Wednesday, September 19, 2007

My Life in Blue

The main attraction of this week’s discussion has been the movie Ma Vie en Rose. I thought that this was a fairly fitting title seeing as Ludo was criticized for everything he did, including his choice of clothing and hair style and was brutally rebuffed for repeatedly trying to wear pink dresses. This film brought up many different topics in class, some that I had noted while watching and some that had not even occurred to me.
Something that I did notice throughout the movie was the continual reference to how the father has changed. The family members said that he worked too much and was getting “as mean as Albert.” With this in mind, I found it difficult to be quick to judge the father, hoping that the man he used to be before moving to this neighborhood and receiving such pressure at his job. This is not something that was considered among many other classmates.
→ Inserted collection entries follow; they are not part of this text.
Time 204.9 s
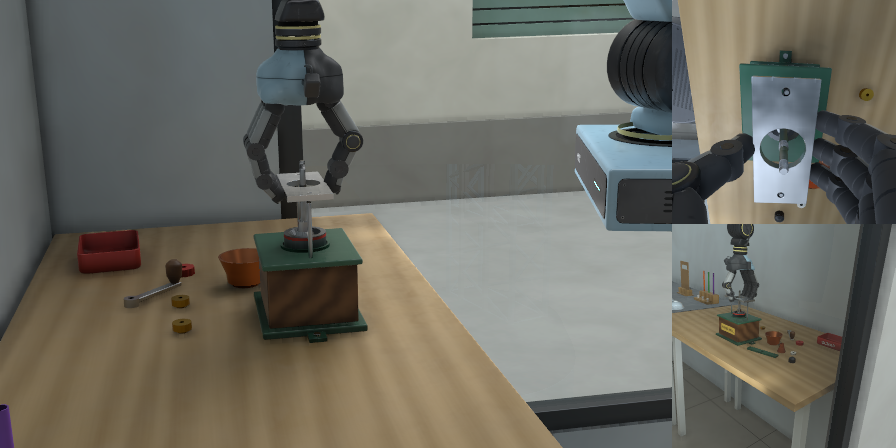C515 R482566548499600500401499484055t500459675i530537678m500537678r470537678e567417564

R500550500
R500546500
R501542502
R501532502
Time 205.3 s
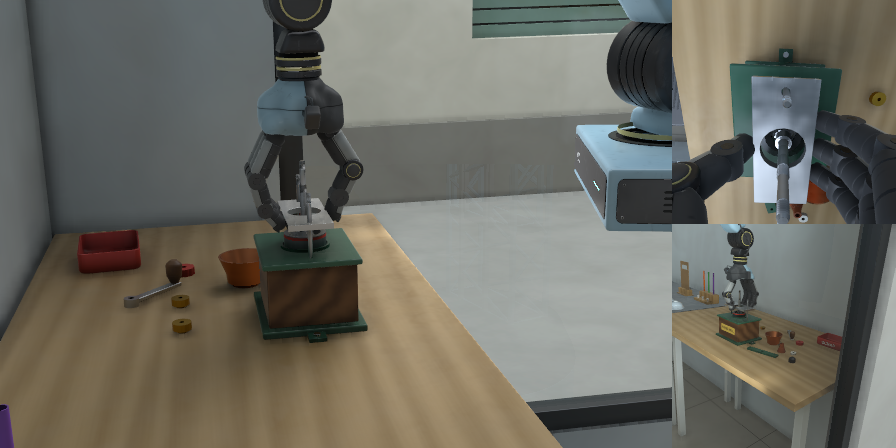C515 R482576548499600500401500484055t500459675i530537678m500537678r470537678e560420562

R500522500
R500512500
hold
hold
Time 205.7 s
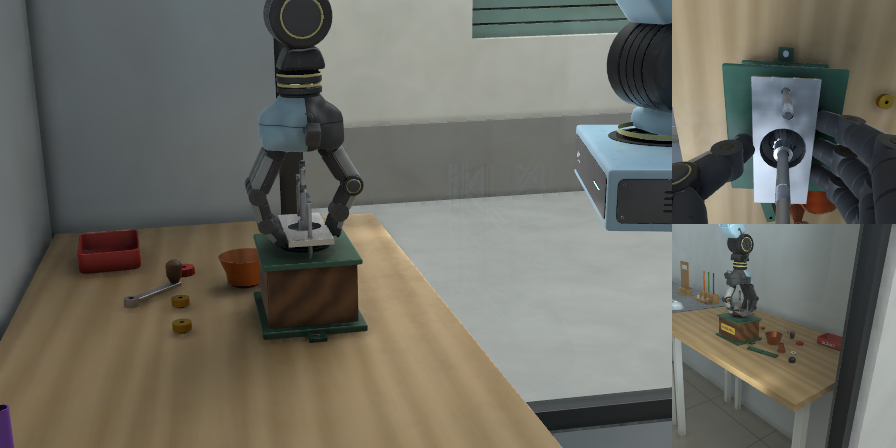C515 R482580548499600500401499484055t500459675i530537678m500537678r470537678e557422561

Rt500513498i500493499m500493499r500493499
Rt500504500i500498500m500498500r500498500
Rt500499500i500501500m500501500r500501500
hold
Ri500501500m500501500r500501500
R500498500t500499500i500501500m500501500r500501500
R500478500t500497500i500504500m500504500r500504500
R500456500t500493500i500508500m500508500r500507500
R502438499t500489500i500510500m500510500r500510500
In the end, my hope was fulfilled and it was the father, not the originally supportive mother, who wanted Ludo to be comfortable and would love him either way.
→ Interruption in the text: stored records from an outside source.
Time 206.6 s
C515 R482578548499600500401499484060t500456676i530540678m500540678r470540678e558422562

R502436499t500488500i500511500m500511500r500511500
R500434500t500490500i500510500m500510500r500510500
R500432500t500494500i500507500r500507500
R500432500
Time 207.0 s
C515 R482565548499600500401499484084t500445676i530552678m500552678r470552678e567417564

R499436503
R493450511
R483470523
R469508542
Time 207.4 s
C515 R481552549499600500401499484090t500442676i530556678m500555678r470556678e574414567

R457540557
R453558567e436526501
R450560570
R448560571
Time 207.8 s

Another topic that we didn’t get a chance to talk about in class was the outcome in the change in Ludo’s mother. After someone wrote nasty comments about being ‘bent” on the garage door, his mother transformed. She no longer wanted to wait for Ludo to find his identity, for the psychologist to talk him out of it, for everyone in the neighborhood to loosen up. The transformation quickly went beyond just an exhaustion of patience, however, as she began to openly scream at Ludo, telling him that everything was his fault. I think that his young age made him not fully resent his mother for this and almost not even understand the gravity of what she was saying, however, because when he had the choice to stay with his grandma or move away with his family, he woke up crying for his mother. Even in the new town, at the end of the movie, his mother told him he was the cause for this, the cause for their unhappiness. Lastly, she results to physical violence when she thinks he has put on a dress by choice. I think the important thing to note here is the psychological effects of her actions and how Ludo will deal with them in the future.
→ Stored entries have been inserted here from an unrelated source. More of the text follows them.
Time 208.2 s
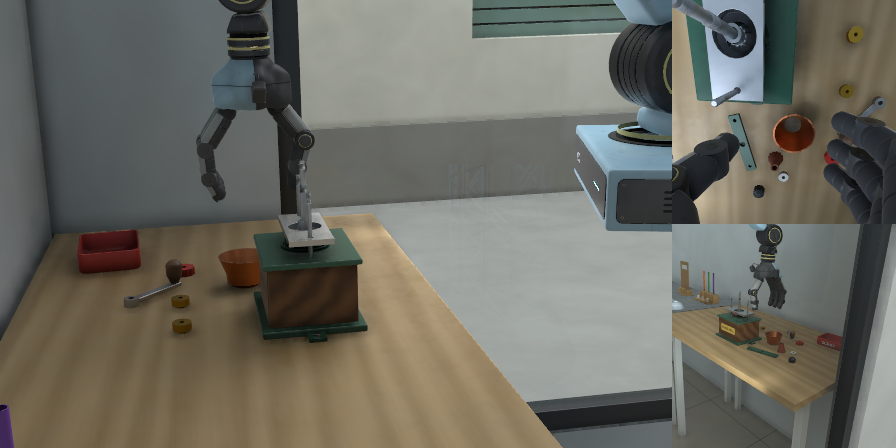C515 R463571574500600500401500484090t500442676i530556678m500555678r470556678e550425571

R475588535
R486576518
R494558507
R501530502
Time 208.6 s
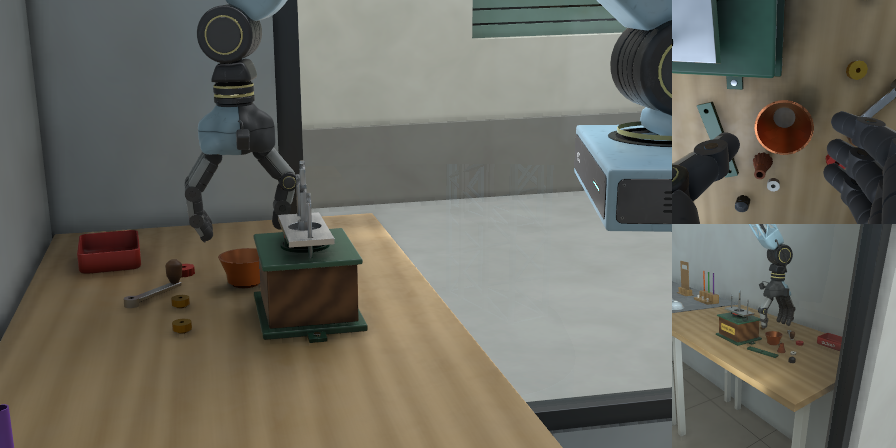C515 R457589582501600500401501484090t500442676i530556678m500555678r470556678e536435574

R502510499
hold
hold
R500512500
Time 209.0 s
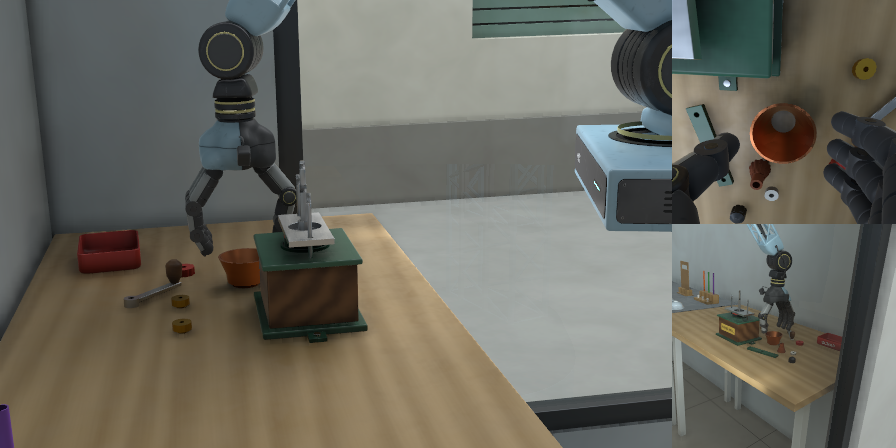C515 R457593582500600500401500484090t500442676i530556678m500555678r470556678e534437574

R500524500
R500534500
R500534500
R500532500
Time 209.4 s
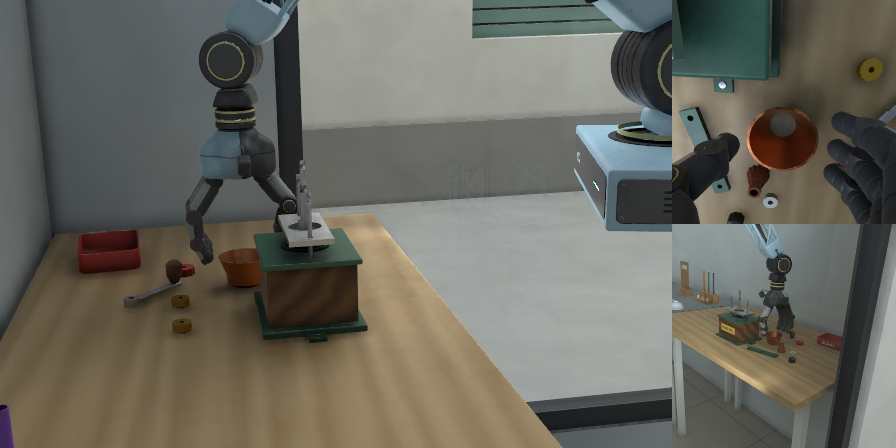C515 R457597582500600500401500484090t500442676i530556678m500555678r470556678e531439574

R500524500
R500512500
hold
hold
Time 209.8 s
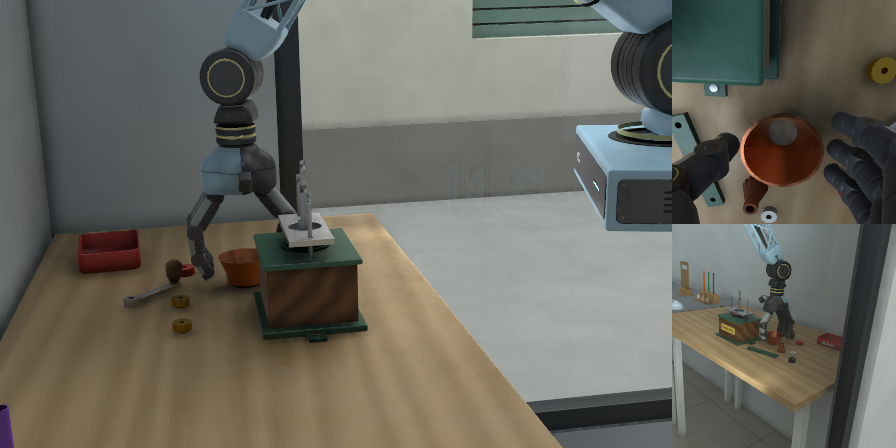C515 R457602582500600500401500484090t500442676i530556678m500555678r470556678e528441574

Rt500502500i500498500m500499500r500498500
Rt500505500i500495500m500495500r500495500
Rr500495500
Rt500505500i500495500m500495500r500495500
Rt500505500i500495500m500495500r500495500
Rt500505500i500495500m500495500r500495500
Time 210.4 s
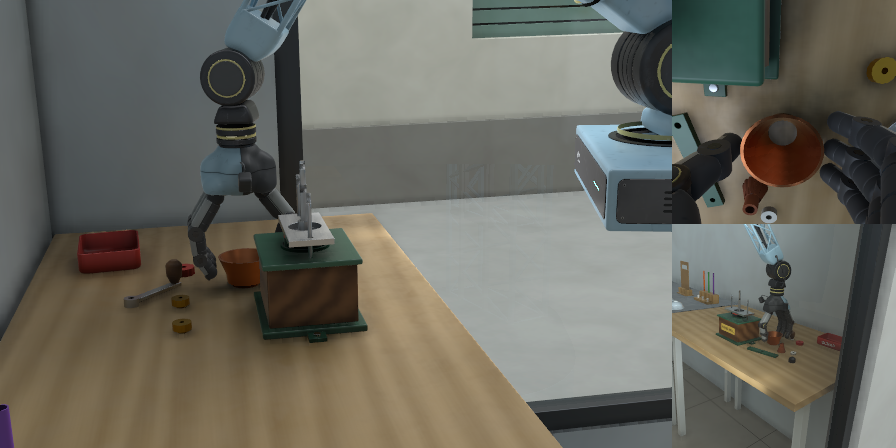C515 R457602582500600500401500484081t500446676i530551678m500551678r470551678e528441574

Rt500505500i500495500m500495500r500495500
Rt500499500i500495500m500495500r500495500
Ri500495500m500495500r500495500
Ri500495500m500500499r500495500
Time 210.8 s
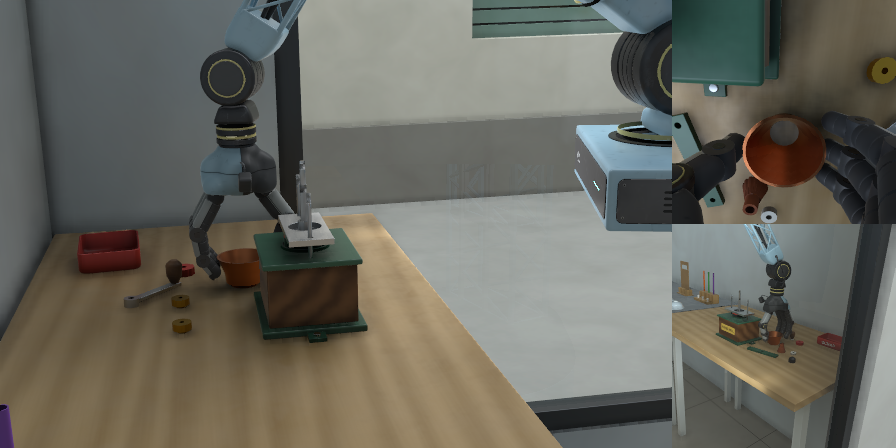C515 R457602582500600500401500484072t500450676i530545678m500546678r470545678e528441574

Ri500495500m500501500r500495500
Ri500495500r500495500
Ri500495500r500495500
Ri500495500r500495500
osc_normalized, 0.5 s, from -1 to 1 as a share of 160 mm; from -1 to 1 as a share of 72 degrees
This is something that I think oftentimes gets overlooked when talking about intersex children is that every decision family members make, every word that they speak, will have an impact on the child. Though Ludo was only seven and may have not understood everything that was happening to him and why people refused to understand his logic, he will grow up. He will never forget the abandonment by his older brother in the locker room, his father’s clenched fists and his mother’s blame. These events will surely influence the person that Ludo grows to be and what types of things he deals with mentally later on. I think that this is something that should always be remembered, whether your child is intersex, transsexual, heterosexual or the like…the way we treat our children shapes who they will be and how they perceive things and deal with them in the future.